Last night we met some old college friends in North Beach for
dinner. Our intended venue couldn't accomodate our numbers, so one friend ran to an even fancier restaurant across the street. He asked if they had a table for nine, slipping the host a twenty in the process.



We were told they could seat us immediately, which was significant since all the restaurants in the neighborhood (including that one) had lines into the streets. Chuckling at the efficacy of the greased palm, we followed our host to the rear of the restaurant. However, our smugness turned to suspicion as we were led down one flight of stairs, then another. After the third flight, we joked about what dire fate must await us in the darkness below.



We arrived in a private room, almost two stories below street level. The walls were tile, like you'd find in a kitchen or shower, and the low ceiling was crisscrossed with pipes. A long, twisted iron candle holder lay on the table, and another lay on a brushed metal cabinet that ran the length of one wall. The candle holders were set in thick layers of old wax, like something out of a horror film.
One end of the room was partitioned off by hinged wrought iron screens, obscuring some source of mechanized hums and rattles.

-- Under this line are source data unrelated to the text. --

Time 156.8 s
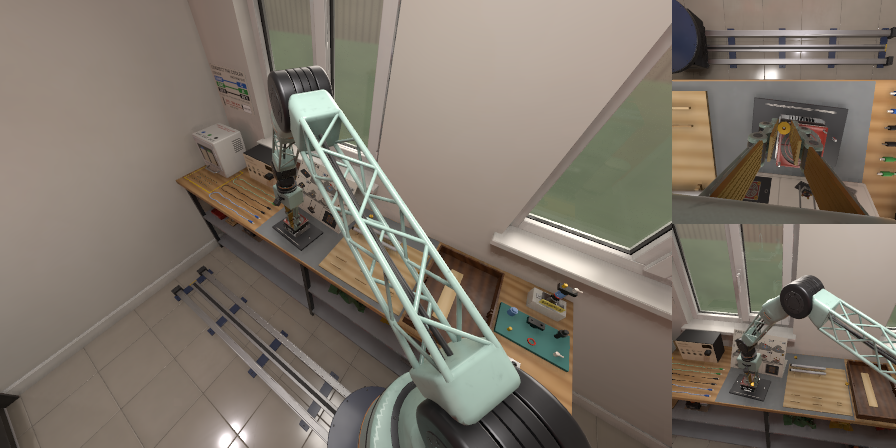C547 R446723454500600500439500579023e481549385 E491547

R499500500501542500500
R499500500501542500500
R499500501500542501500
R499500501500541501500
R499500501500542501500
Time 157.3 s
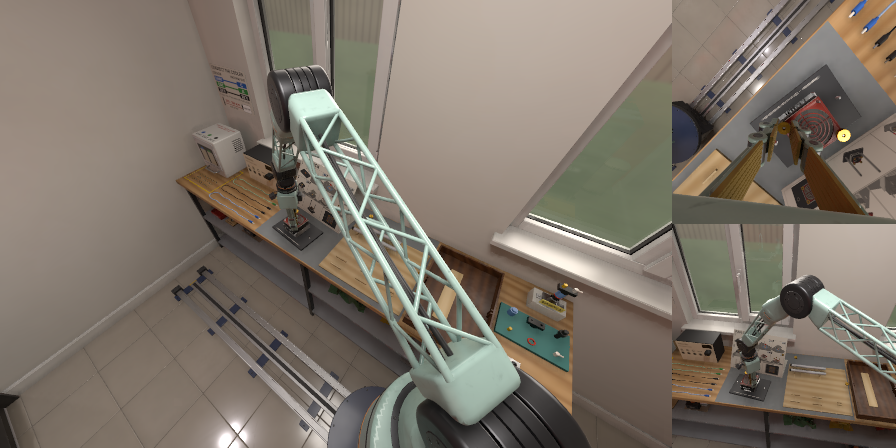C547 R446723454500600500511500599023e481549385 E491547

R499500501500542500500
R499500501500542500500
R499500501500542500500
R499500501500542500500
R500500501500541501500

All these details were lost on us at first, though, because of what hang from the ceiling. In a dense ring surrounding the table, on hooks along the overhead pipes, were maybe a hundred large cured pigs' legs. We had to duck slightly to get to the table, and once there, the legs filled our view.
Knobs of bone protruded from the torn ends, and cryptic stamps (encoding dates?) adorned wrinkled-gummy-brown-translucent skins. The air smelled musty and sour, like death in unholy chemical suspension.

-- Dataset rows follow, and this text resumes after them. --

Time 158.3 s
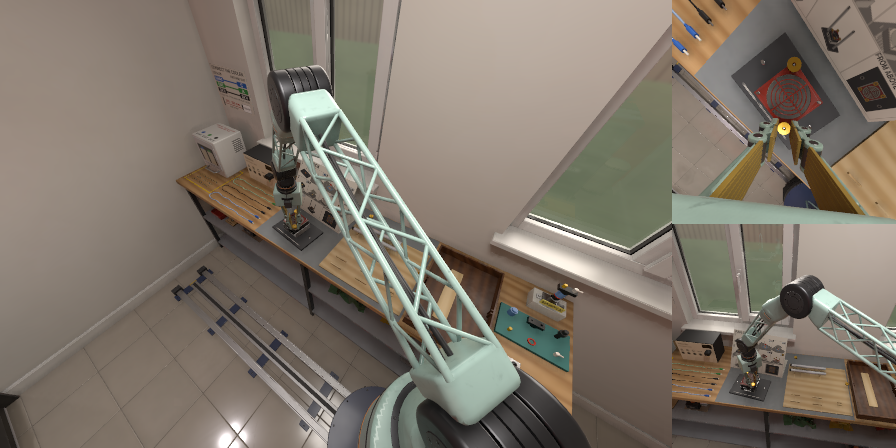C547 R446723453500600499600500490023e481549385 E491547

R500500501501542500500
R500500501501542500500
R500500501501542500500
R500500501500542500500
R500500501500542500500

This is their Prosciutto Room, and apparently they think of it as a feature. There's even a little picture on their website.



Now, I'm the first to admit I'm a mouth-breathing cretin when it comes to fine dining. But since when is meat-locker-chic-with-formaldehyde a desired theme for a meal?



I'm not complaining, really. We had a great time, and the food was good. I'm just wondering, now, what untold horrors would have greeted us if our friend had slipped the host a fifty instead of a twenty.



1 comment:

  1. I envy you. That room sounds like a physical manifestation of what my mind considers all that is good and pure. Actually, I'm not even sure my mind could conceive of such beauty.
    And considering that they use this room for preferred guests they must value their ham butts quite highly: meaning no chemicals, just salt. Yum.